This workshop is designed to capitalize on the concentration of experts and
junior researchers gathered at IMA and the desire of Japanese scientists and
mathematicians to investigate the phenomena of the title, which are best described by
infinite-dimensional dynamical systems. The workshop is a fitting end to the program
and the expected synergy will be a boon to science in both the US and Japan.
Japanese participants would be fully funded by Japanese agencies.
Spatially localized structures occur frequently in forced dissipative systems. Well-studied
examples include localized spots or cavity solitons in a driven optical cavity, localized
surface peaks in a ferrofluid subjected to a normal magnetic field, and localized electrical
breakdown in a gas discharge. Other well-known examples include spatially localized
oscillations called oscillons, first identified in vibrating granular media and subsequently
observed in vibrating polymeric liquids. Convectons or spatially localized convection are
present in binary fluid mixtures heated from below.
Recent studies of the onset of shear flow turbulence have revealed localized turbulence,
in the form of stripes or patches, prior to the development of the turbulent state. Buckling
of slender structures leads to spatially localized deformation. Other systems such
dewetting thin liquid films on a substrate or flowing over a heated substrate exhibit some
of the same behavior.
Experiments show that these structures may be stationary or move, and have a
tendency to form a variety of bound states resembling molecules. In addition they mayundergo instabilities leading to fission, replication or disappearance. Such experiments
often show that distinct spatially localized structures coexist and are simultaneously
stable. This type of behavior generally occurs in the region of bistability between a
homogeneous or unstructured background state and a spatially periodic or structured
state: the resulting localized states consist of an inclusion of the periodic state
embedded in the homogeneous background and connected to it by fronts. These
structures differ in their size, and numerical modeling indicates that they lie on a small
number of solution branches in a bifurcation diagram that snake back and forth across
part of the bistability region. This mechanism for creating infinitely many coexisting
stable localized structures is commonly referred to as snaking, and is now known to
occur in the partial differential equations of nonlinear optics and fluid dynamics. In one
spatial dimension it has been analyzed comprehensively via asymptotics beyond all
orders and dynamical-systems techniques in a fourth-order model equation, the SwiftHohenberg equation, which serves as a paradigm or "normal form" for this phenomenon.
However, many important questions regarding snaking are still unresolved: for instance,
except for a few numerical studies, not much is known about the multi-dimensional
case, about the properties of bound states or indeed about time-dependent structures
such as oscillons.
Much recent effort has focused on reaction-diffusion systems, leading to considerable
advances in the theoretical understanding of the dynamics and stability of localized
pulses for two- and multi-component reaction-diffusion systems in one spatial dimension.

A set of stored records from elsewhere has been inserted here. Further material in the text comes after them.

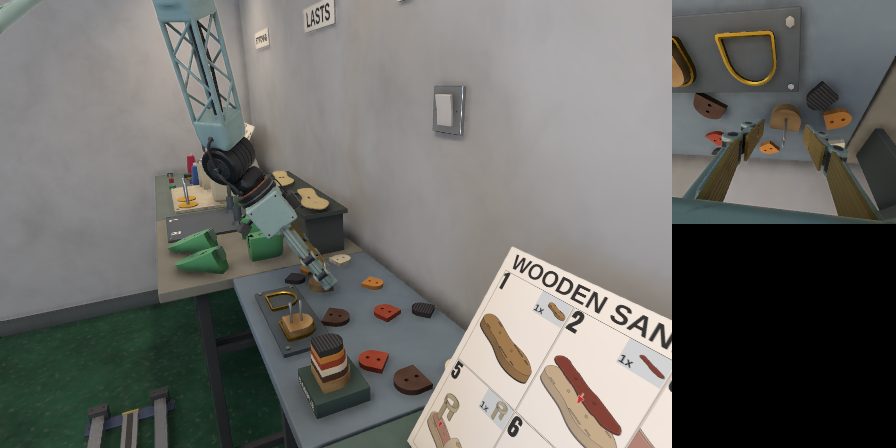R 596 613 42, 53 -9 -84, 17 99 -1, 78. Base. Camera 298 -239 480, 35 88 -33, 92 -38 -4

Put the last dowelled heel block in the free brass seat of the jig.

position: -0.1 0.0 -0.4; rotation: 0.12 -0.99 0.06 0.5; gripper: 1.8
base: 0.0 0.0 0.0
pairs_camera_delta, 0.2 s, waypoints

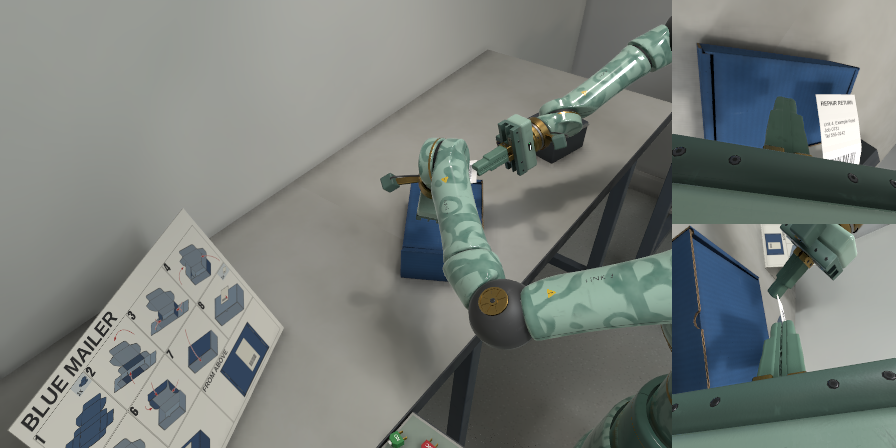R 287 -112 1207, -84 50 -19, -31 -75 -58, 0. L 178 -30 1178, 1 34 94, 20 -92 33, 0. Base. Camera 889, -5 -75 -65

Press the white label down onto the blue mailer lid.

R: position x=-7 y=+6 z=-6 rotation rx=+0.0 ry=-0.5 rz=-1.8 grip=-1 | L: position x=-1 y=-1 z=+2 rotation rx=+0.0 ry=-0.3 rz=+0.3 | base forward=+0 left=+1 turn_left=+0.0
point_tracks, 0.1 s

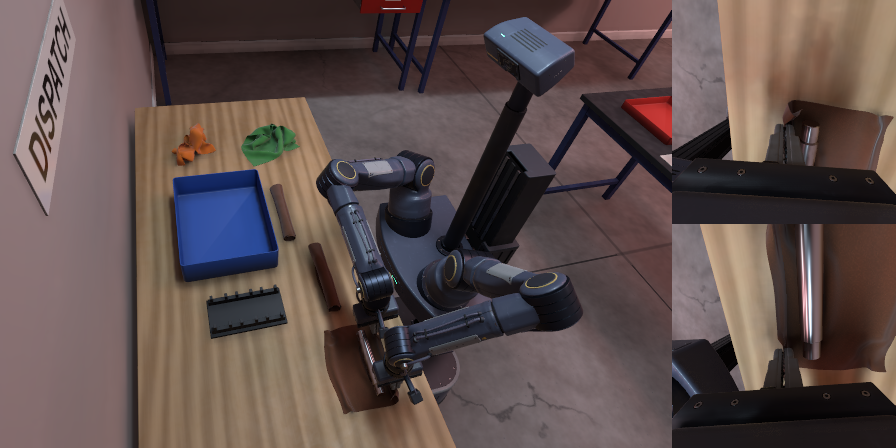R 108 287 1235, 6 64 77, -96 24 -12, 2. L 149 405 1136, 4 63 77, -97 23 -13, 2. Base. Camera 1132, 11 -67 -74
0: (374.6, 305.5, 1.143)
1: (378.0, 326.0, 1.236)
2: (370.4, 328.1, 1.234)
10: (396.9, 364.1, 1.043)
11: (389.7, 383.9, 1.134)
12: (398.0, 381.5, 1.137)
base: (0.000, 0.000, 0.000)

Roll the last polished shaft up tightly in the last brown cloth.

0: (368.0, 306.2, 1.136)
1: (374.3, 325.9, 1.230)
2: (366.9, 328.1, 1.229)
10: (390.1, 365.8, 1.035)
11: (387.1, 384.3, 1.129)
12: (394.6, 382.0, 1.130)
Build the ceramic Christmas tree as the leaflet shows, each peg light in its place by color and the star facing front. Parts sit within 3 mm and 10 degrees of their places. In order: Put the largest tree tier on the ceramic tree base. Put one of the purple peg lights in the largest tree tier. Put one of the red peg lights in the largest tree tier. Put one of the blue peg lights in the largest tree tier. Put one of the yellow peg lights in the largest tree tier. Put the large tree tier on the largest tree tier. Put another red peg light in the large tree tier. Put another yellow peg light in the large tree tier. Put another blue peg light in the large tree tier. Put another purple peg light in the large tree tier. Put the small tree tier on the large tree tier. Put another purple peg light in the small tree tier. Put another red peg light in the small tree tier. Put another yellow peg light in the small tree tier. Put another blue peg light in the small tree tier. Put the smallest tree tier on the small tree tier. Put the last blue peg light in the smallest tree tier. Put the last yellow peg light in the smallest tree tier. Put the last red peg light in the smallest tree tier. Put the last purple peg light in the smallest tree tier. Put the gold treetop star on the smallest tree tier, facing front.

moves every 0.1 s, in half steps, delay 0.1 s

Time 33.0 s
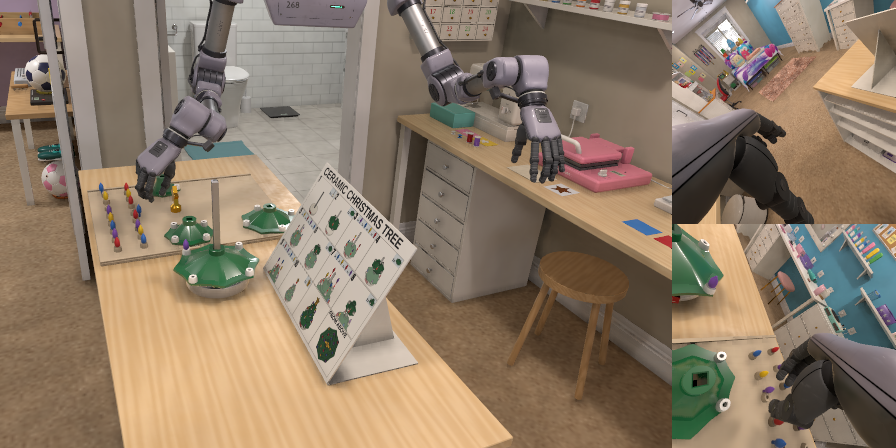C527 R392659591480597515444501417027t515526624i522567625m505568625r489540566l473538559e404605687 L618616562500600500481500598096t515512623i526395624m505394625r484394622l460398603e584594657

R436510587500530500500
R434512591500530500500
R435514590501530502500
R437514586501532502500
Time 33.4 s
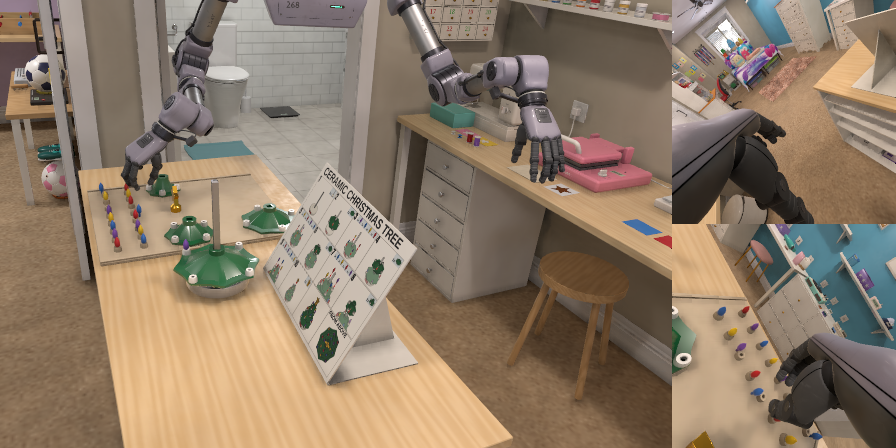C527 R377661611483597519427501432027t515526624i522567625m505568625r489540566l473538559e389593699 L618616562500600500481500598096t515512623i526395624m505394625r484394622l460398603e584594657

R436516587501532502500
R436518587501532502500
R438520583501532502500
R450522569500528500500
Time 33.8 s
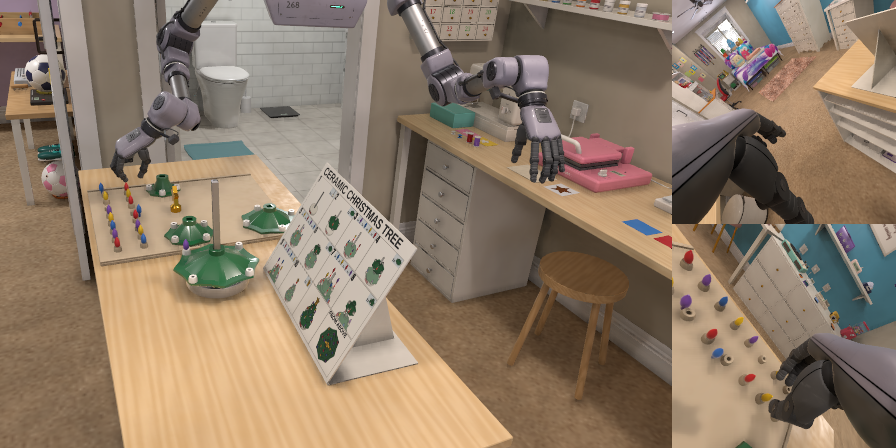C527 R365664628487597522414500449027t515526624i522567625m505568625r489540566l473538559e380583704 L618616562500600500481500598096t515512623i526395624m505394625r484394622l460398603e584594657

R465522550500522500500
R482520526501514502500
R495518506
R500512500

Equations such as the Gray-Scott model are of interest in theoretical chemistry but
related equations arise in nonlinear optics, and electrical gas-discharge systems.
Theoretical tools to characterize the collision properties of pulses and spots, and their
interaction with spatial heterogeneities, have been developed using computational global
bifurcation approaches combined with dynamical systems theory. Among the major
challenges for the future are the characterization of the stability and dynamics of
localized structures in reaction-diffusion systems on multi-dimensional domains.
Computational approaches such as numerical bifurcation and continuation studies have
played a significant role in discovering and illuminating many of the phenomena
mentioned above. Numerical computations have also helped to understand experiments
by facilitating comparisons with models and by making predictions from models in cases
where experiments are difficult to carry out (examples include fluid flows and buckling).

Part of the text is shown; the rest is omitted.